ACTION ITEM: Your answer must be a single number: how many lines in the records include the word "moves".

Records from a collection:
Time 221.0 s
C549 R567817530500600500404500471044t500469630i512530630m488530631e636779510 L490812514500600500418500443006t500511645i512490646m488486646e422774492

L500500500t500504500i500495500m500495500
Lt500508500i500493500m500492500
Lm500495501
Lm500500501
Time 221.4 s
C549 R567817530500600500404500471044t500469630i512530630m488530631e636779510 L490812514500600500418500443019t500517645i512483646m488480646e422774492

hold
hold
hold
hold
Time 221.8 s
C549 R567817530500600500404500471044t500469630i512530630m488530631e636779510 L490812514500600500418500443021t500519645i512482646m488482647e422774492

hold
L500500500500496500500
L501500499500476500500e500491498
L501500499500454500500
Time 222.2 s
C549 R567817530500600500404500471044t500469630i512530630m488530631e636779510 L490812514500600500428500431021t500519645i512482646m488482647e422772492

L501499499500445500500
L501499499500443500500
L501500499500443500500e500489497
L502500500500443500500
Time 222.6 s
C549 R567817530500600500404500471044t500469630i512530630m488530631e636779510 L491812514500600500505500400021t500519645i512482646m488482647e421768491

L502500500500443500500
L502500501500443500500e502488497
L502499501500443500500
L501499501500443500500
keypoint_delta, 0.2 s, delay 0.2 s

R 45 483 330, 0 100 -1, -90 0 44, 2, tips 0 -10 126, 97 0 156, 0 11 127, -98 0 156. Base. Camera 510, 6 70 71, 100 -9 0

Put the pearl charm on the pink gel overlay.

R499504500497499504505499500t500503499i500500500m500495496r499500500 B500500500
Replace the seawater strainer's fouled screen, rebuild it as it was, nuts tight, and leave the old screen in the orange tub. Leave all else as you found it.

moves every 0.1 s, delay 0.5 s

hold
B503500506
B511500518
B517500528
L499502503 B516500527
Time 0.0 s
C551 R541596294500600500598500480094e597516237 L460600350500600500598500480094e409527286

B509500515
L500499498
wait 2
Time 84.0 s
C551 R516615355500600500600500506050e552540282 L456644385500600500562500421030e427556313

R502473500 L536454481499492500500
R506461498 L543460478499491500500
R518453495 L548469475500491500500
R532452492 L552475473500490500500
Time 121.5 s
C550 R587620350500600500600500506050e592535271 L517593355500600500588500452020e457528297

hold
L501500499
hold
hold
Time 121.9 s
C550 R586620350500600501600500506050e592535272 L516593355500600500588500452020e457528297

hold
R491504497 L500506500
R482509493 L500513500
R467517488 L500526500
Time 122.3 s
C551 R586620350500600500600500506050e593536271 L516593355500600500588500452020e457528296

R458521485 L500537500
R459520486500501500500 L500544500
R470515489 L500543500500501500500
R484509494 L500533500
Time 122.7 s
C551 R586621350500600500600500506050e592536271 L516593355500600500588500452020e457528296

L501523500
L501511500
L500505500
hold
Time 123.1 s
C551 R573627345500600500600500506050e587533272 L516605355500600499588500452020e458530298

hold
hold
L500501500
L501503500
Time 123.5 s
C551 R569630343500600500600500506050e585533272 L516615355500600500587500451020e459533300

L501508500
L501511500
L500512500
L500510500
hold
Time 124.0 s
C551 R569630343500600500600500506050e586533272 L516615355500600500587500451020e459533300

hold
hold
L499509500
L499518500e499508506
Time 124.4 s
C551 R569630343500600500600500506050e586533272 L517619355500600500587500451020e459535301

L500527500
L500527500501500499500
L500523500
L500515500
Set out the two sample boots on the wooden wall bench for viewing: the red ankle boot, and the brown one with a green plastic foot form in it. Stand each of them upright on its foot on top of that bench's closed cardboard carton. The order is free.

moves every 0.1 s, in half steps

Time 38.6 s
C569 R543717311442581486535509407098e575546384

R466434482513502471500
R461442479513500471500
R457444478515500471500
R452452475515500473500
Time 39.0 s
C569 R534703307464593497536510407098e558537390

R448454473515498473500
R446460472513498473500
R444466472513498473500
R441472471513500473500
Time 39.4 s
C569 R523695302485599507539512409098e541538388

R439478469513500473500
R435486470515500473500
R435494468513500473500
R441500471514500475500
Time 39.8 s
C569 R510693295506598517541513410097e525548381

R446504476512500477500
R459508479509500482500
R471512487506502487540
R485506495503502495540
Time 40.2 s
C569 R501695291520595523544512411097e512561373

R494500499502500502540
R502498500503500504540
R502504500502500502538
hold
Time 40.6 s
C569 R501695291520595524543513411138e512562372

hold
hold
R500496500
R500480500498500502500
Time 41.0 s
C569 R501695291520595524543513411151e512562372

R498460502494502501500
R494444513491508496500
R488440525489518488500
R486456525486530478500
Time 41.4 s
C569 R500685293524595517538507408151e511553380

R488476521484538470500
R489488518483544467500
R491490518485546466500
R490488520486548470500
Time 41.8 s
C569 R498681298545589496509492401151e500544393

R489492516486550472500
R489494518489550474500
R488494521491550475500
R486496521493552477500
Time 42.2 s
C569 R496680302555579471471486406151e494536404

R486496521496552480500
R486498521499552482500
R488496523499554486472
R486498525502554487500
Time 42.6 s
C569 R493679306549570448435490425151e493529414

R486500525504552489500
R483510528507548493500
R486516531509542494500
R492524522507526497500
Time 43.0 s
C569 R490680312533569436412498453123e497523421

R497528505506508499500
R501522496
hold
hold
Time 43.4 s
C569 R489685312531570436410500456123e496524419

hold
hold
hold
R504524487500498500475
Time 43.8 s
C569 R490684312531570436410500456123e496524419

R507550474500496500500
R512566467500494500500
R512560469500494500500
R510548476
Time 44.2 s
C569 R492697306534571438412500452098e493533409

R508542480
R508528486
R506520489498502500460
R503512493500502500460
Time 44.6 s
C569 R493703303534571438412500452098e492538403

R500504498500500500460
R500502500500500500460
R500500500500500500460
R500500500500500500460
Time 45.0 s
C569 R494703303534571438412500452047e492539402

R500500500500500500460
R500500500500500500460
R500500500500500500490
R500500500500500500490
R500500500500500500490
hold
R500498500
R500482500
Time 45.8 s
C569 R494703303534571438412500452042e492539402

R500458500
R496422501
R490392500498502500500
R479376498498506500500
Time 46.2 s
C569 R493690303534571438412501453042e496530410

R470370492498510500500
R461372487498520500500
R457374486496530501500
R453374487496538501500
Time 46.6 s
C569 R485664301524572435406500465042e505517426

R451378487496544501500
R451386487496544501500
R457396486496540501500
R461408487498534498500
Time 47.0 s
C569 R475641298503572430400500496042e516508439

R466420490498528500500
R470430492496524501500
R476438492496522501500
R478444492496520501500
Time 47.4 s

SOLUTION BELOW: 2